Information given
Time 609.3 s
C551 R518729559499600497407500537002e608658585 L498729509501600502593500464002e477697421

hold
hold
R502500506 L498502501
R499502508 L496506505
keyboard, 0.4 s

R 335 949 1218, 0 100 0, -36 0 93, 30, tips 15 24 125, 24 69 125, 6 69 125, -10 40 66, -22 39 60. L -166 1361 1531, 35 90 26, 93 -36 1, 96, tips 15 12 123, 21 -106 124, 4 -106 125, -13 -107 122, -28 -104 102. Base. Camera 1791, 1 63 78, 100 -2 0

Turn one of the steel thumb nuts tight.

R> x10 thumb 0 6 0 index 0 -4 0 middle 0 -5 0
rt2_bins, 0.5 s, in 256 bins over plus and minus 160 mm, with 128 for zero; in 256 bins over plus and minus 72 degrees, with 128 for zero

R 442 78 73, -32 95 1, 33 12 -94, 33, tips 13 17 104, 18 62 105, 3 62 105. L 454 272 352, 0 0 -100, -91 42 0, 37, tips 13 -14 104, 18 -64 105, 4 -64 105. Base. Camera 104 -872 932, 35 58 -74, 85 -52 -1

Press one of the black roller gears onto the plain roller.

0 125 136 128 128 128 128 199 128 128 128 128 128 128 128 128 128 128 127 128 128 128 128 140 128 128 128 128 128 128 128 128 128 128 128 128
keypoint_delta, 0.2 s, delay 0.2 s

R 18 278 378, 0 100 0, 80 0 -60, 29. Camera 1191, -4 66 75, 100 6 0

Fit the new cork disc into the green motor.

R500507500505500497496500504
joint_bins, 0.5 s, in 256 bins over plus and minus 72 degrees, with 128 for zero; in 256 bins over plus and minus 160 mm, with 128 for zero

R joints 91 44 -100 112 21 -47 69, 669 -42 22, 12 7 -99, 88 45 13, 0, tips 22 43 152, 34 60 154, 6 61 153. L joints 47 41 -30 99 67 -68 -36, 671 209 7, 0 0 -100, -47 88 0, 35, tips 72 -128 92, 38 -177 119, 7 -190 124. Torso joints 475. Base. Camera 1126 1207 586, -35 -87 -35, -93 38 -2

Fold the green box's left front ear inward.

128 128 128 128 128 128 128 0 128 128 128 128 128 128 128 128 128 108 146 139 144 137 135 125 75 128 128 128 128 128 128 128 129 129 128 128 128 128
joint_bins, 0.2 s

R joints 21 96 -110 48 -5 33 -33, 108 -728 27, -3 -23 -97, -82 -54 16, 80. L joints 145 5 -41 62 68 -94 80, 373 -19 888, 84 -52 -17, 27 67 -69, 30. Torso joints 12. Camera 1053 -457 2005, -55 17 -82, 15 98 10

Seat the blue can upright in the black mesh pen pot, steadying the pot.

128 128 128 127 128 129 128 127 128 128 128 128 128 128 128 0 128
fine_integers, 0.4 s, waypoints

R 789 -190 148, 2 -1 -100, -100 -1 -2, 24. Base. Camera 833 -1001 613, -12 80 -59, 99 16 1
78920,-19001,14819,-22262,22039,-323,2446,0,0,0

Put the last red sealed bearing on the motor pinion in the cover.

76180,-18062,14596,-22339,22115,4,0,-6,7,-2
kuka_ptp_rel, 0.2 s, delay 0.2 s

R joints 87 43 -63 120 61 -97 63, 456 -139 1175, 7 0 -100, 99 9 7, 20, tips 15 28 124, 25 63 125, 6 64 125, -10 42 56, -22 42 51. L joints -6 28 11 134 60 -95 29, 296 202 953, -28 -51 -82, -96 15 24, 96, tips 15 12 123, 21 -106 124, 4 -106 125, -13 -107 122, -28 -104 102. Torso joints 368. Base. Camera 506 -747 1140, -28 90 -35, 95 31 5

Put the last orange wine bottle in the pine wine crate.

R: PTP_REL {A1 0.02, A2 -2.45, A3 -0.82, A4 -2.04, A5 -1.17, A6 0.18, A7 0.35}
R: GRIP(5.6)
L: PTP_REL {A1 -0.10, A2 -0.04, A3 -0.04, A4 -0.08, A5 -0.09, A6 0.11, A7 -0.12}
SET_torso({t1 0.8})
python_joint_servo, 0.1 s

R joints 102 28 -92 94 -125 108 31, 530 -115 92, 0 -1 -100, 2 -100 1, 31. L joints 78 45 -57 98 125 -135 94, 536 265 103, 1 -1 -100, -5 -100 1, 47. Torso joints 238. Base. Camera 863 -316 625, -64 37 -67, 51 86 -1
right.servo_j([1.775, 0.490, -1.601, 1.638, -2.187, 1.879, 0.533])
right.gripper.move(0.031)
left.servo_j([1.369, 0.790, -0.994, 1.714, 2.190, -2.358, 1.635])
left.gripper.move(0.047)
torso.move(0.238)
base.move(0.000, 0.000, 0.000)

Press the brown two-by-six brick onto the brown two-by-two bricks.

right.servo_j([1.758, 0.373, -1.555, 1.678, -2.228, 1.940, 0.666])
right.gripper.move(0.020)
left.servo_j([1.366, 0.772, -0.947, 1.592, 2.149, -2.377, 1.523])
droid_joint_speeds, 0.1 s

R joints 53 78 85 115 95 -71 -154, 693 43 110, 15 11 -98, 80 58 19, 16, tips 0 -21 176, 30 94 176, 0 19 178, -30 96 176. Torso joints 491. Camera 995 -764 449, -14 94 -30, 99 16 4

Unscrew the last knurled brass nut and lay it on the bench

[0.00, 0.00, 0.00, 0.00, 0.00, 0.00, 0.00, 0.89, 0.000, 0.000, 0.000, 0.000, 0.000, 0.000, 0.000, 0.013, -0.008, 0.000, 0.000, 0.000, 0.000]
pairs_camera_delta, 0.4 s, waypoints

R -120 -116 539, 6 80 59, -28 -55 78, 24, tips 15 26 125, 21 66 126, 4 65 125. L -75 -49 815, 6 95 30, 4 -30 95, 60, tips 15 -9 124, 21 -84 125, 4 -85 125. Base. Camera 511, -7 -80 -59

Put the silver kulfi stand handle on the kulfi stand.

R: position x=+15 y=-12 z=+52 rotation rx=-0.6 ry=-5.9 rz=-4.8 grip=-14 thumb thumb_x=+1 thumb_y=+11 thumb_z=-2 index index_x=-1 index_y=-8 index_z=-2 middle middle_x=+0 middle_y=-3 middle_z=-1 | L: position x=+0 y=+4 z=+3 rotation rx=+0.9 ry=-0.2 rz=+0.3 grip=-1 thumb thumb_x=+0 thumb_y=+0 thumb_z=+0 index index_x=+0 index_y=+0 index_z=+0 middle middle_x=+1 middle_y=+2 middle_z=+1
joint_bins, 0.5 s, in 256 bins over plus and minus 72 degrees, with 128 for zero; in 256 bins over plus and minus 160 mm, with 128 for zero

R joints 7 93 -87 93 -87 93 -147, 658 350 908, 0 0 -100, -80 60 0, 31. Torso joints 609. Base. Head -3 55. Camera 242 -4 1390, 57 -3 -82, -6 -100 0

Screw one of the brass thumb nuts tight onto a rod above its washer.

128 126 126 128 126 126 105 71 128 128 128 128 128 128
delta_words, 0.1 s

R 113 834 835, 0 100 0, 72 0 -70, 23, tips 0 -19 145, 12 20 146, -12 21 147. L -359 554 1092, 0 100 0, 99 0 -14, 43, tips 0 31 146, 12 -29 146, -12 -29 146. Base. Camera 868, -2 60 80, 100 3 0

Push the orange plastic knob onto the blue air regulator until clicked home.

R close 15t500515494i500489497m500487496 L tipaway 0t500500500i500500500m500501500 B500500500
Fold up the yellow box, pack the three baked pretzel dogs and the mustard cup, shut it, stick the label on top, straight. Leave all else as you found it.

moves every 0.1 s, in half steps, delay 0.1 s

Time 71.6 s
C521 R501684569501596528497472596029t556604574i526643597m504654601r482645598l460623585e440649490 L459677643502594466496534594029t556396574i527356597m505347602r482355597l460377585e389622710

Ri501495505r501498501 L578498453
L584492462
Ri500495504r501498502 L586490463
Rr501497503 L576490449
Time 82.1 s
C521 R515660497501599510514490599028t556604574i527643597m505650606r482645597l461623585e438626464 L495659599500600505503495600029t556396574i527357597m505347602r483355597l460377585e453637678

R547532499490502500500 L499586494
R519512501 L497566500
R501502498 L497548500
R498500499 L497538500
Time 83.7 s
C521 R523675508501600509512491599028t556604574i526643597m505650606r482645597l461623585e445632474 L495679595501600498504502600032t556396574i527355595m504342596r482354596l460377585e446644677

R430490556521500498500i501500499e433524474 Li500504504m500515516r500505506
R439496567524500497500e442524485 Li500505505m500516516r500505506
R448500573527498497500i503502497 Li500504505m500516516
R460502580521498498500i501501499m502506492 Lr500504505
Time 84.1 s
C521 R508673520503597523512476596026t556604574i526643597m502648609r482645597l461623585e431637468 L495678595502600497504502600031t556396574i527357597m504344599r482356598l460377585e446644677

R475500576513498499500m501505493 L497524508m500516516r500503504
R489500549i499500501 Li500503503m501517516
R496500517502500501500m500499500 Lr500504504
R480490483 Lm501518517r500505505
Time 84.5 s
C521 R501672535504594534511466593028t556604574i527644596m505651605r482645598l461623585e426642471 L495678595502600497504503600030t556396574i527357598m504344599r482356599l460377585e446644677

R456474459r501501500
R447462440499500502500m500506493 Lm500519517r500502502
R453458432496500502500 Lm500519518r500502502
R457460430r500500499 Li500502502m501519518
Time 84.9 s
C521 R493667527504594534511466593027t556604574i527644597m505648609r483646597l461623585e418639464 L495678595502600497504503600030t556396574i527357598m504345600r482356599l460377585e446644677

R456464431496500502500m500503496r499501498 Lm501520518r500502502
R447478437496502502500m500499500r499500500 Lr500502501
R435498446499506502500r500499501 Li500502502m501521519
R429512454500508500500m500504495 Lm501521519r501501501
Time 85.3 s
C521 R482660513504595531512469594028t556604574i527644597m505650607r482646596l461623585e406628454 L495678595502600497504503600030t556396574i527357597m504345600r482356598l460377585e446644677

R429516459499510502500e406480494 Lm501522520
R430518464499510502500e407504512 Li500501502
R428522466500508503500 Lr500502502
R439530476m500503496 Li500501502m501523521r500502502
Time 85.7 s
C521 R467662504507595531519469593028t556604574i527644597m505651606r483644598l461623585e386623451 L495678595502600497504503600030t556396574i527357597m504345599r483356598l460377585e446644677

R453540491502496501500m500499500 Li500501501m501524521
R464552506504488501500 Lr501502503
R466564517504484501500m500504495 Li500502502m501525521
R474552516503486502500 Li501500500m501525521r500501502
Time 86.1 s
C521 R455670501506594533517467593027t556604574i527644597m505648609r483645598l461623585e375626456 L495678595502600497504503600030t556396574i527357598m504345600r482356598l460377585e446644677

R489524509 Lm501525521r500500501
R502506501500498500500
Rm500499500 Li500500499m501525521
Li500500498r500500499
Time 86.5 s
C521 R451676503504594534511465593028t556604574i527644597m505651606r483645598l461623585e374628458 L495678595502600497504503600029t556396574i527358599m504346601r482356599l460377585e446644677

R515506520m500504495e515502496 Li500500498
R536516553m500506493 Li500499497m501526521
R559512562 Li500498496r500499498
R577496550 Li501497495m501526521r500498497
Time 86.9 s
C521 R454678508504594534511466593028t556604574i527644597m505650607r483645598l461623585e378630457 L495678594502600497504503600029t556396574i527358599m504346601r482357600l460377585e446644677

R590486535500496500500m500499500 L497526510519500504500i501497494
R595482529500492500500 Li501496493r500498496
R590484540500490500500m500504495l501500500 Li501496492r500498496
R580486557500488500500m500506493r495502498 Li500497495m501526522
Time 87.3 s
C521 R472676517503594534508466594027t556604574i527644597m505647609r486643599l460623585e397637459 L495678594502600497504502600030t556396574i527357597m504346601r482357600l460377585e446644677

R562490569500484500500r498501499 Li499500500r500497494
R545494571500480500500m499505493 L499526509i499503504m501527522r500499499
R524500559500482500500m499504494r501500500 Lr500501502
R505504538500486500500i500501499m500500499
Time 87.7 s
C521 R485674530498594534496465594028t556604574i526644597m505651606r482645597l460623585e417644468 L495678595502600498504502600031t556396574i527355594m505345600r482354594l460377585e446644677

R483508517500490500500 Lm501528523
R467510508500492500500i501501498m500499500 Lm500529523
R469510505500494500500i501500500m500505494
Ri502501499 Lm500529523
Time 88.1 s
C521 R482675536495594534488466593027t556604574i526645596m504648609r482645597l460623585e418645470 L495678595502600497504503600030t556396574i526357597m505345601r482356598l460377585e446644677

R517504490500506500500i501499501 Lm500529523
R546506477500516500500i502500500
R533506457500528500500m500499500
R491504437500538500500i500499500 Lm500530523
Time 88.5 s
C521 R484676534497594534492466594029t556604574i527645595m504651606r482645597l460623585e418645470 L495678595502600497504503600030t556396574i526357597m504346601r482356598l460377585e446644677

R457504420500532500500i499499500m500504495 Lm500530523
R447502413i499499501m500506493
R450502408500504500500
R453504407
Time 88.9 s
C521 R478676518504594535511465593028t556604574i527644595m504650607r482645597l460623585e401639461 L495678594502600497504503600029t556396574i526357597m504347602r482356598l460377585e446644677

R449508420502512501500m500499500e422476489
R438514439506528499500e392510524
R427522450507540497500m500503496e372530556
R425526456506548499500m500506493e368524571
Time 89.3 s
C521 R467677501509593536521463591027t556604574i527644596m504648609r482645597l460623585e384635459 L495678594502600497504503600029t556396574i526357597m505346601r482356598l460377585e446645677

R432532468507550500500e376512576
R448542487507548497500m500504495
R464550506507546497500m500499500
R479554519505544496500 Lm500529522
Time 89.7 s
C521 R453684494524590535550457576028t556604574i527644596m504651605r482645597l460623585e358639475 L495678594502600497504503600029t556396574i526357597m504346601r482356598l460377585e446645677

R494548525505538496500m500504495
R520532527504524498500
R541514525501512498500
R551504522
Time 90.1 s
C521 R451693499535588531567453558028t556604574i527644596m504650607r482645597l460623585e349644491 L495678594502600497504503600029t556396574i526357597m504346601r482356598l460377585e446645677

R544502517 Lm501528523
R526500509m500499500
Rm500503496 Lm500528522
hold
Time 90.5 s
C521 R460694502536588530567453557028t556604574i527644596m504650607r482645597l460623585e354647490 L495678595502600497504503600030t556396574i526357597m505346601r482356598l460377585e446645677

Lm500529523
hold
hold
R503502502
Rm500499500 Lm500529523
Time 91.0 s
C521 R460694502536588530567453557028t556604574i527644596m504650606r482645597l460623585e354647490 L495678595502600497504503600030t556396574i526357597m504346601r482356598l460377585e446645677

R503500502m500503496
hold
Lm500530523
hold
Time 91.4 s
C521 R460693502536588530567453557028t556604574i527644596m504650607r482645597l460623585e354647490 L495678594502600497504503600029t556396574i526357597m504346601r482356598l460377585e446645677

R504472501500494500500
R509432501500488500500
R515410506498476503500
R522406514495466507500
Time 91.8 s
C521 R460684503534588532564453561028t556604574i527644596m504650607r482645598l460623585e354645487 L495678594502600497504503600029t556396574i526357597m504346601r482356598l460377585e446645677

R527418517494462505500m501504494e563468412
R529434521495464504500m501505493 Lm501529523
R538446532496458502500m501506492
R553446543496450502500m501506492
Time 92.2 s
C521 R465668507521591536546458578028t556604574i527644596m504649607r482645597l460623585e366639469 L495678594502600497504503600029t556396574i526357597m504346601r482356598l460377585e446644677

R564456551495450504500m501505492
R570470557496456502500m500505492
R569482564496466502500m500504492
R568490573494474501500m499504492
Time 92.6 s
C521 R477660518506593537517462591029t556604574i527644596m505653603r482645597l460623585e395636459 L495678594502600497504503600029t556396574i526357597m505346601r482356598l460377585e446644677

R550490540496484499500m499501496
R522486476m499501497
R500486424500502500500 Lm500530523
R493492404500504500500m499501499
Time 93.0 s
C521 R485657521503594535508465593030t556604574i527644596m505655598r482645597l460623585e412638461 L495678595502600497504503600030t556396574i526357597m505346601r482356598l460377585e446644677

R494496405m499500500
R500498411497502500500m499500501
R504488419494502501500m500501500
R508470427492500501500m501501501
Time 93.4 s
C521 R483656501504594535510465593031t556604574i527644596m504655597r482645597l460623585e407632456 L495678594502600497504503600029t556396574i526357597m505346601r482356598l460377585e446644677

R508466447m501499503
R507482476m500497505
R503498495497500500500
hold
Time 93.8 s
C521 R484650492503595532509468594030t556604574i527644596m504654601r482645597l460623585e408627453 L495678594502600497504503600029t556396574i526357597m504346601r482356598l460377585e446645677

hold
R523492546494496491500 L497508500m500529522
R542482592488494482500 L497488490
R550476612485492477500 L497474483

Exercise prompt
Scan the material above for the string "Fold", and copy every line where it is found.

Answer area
Fold the green box's left front ear inward.
Fold up the yellow box, pack the three baked pretzel dogs and the mustard cup, shut it, stick the label on top, straight. Leave all else as you found it.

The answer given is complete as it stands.